The community stands in awe of cardiac surgeons, who daily stop and restart the beating heart, symbolic of life itself. The community also has a high regard for neurosurgeons who, somewhat less dramatically, not only save lives, but may in addition be able to prevent a life of paralysis or dementia. Other surgeons occupy lesser positions on the pedestal, depending on their work. So avid is the public for surgical stories, it could be argued, that the term ‘the wonders of modern surgery’ has become hackneyed; wearied by a string of TV shows from Ben Casey to ER, House and Grey's Anatomy, not to mention countless numbers of newspaper articles, magazine features and books on the subject.

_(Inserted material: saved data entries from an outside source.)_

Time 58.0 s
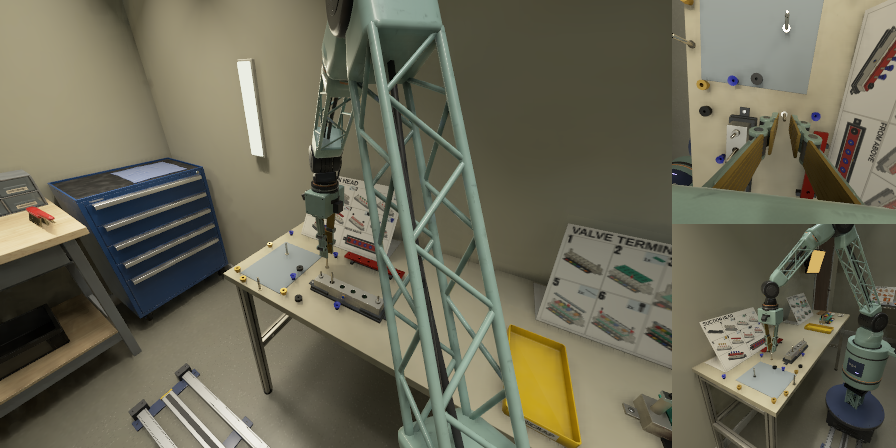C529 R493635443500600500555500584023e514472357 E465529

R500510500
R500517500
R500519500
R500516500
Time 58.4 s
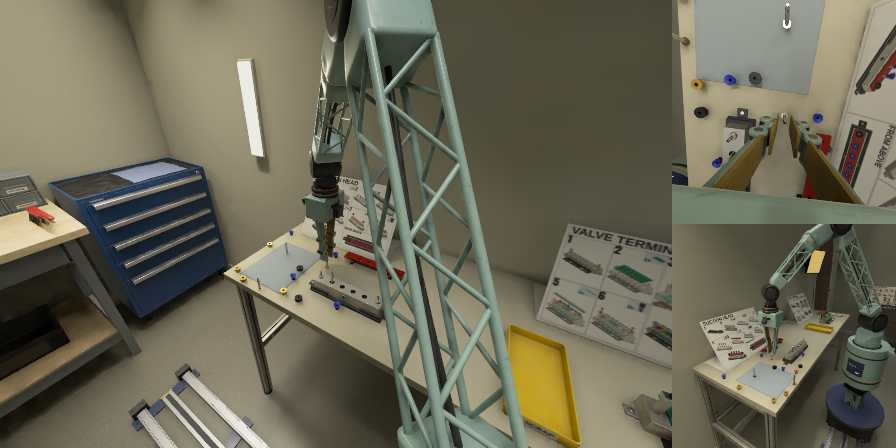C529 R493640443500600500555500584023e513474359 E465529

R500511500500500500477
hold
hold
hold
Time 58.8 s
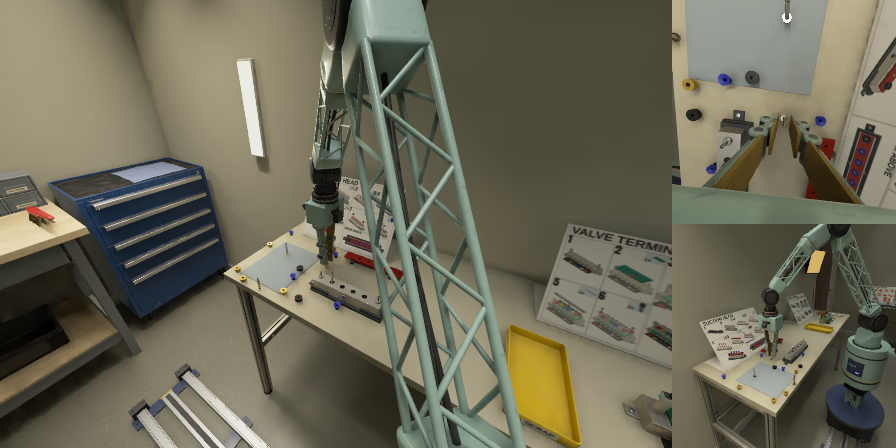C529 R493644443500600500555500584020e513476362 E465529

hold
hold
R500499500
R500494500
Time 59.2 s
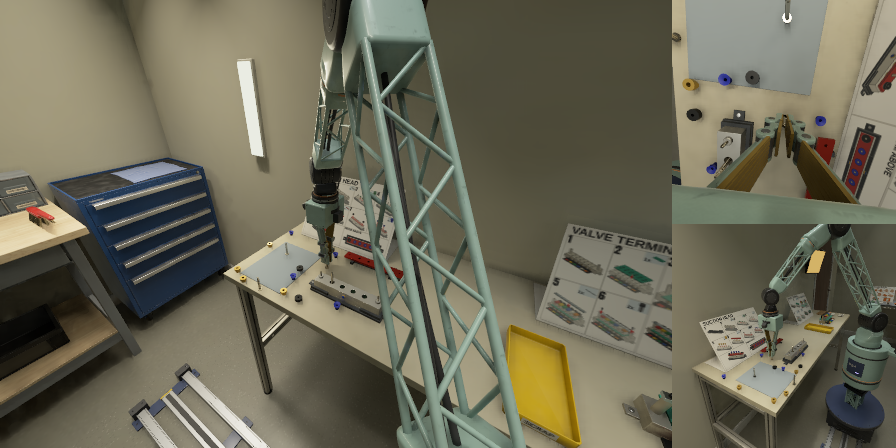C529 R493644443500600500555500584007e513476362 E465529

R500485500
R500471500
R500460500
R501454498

But all surgeons stand on the shoulders of their predecessors. The current state is the product of a process, gradual at first, which has followed an exponential path over about a 150 years since the discovery of anaesthesia let the ethereal genie out of the bottle. Many more than three wishes have been granted, and perhaps surgical success has become so trite that some fundamental truths are overlooked.

  • The progress from which we now benefit can only have been achieved by a process of trial and error involving human subjects. It seems singularly unlikely that the necessary experimentation was always conducted in a way that would satisfy modern ethical standards, yet we incorporate the knowledge in our current practice anyway.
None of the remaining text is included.